2. Blockchain Is Unyielding
Another blockchain feature and benefit is that any transaction or information recorded on the blockchain is unchangeable as the information can’t be deleted or changed. While you can create a new transaction to change the state of any asset, the new information will just be added to the chain.
3. Blockchain can be Permissioned
Businesses of all kinds tend to deal with a lot of confidential data and they can’t have just about anyone access the vital information. So they have to find some way to make sure that outsiders can’t access their data. This is where permissions come into play. You should know that not all blockchain is permissioned. This is why permissioned networks can be a great solution for fraud prevention because they can restrict who can access the data.
How DIRO Makes Use of Blockchain For Document Verification?
Till now we have discussed, how does blockchain secure data, how blockchain work, types of identity theft and how blockchain prevent identity theft. A major part of all the information and the data breach are documenting, most of the online frauds are conducted by using fake or tempered documents.
A person who steals an identity can open a new bank account and use that bank account for many fraudulent activities. That’s where the innovative technology for document verification by DIRO comes in. It verifies any online original information on the web with automatic user consent and impersonation checks. You can verify any bank statements, proof of address, student certificates and so much more.

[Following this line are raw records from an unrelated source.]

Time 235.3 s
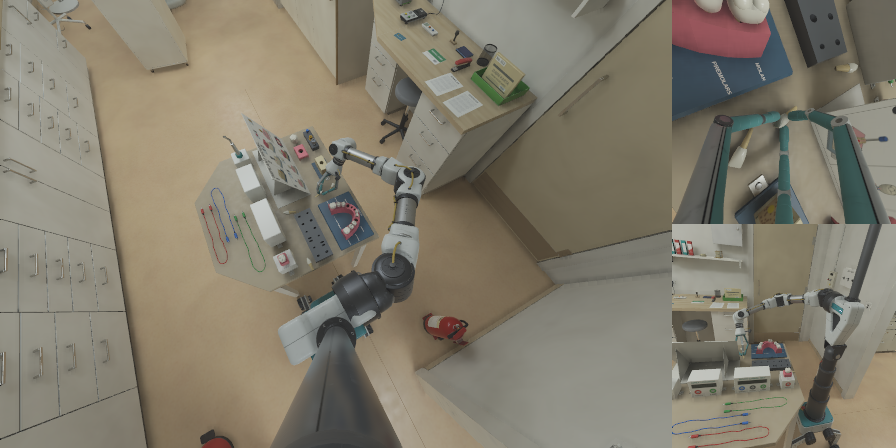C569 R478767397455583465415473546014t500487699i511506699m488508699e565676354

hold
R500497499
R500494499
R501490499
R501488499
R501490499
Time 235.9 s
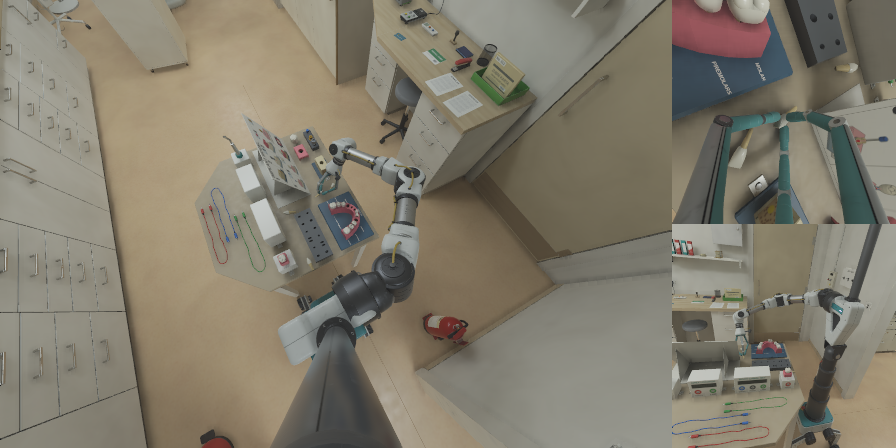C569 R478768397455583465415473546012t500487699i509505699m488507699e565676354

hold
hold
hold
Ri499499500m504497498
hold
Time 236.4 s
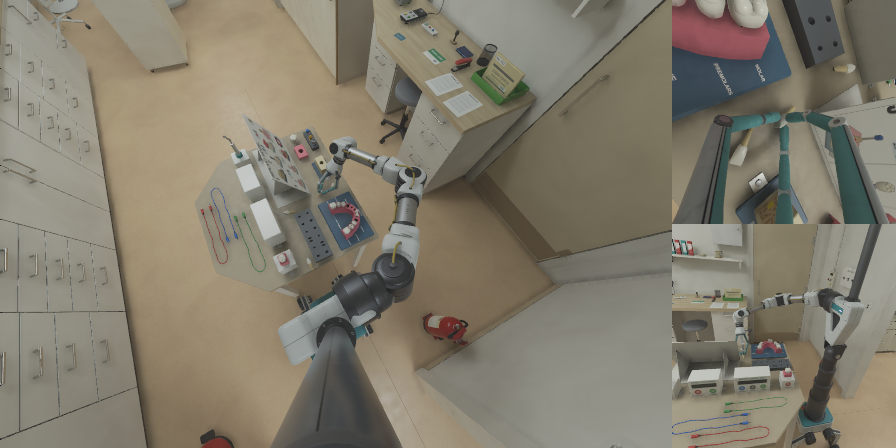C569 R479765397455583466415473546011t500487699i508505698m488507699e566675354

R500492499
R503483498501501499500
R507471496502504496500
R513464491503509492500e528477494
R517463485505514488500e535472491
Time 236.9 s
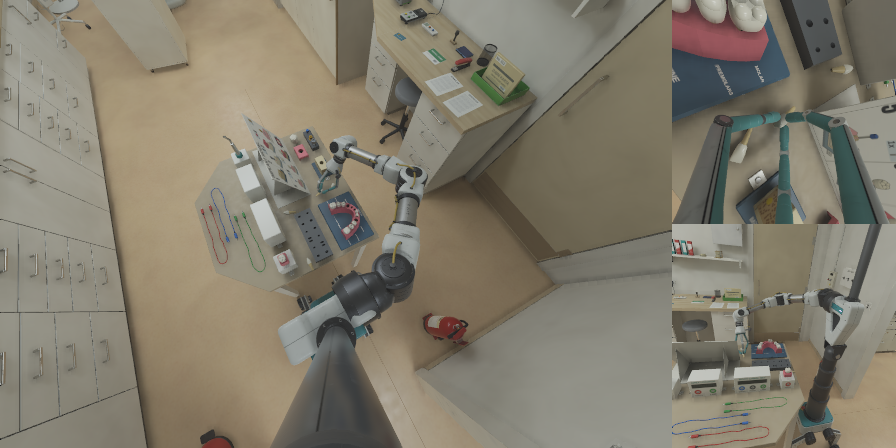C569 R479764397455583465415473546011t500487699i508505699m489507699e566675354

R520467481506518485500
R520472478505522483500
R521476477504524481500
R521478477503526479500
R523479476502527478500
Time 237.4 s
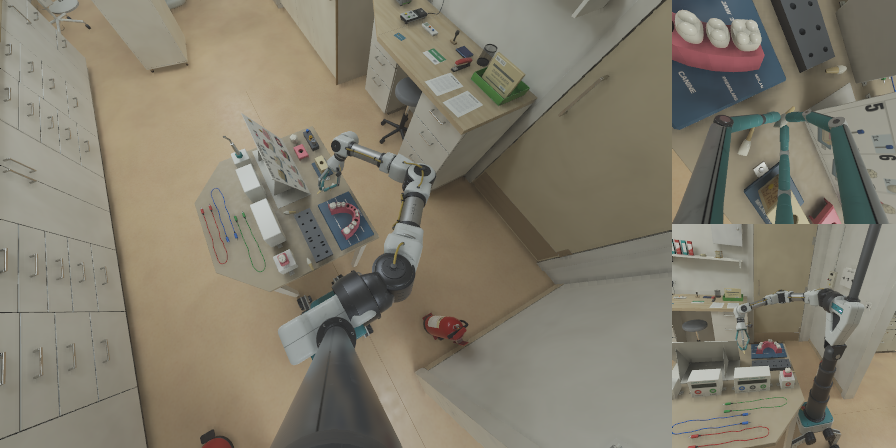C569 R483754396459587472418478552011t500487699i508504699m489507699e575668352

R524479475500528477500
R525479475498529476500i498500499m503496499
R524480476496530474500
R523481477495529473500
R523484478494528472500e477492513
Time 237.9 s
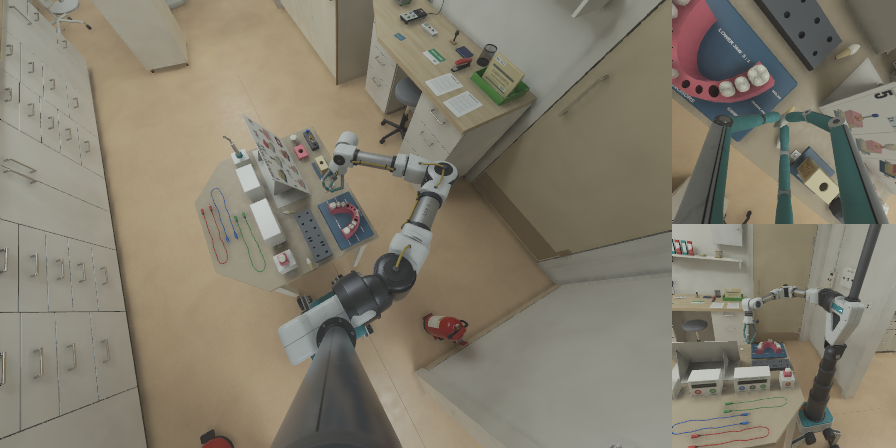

Once DIRO verifies a piece of information, it provides a trust certificate which ensures a document is original. This original document can then be shared in the form of a PDF. DIRO provides the digital document with a unique hash, which then is placed on a blockchain. use this information to verify the documents that are already on the blockchain.
So banks, financial institutions, and others can drop this PDF into DIRO’s verification engine, which verifies the information against the blockchain. DIRO’s original documents are much secured to share as the information can’t be tampered with by attackers or anyone else. Organizations can use DIRO’s software to minimize online fraud.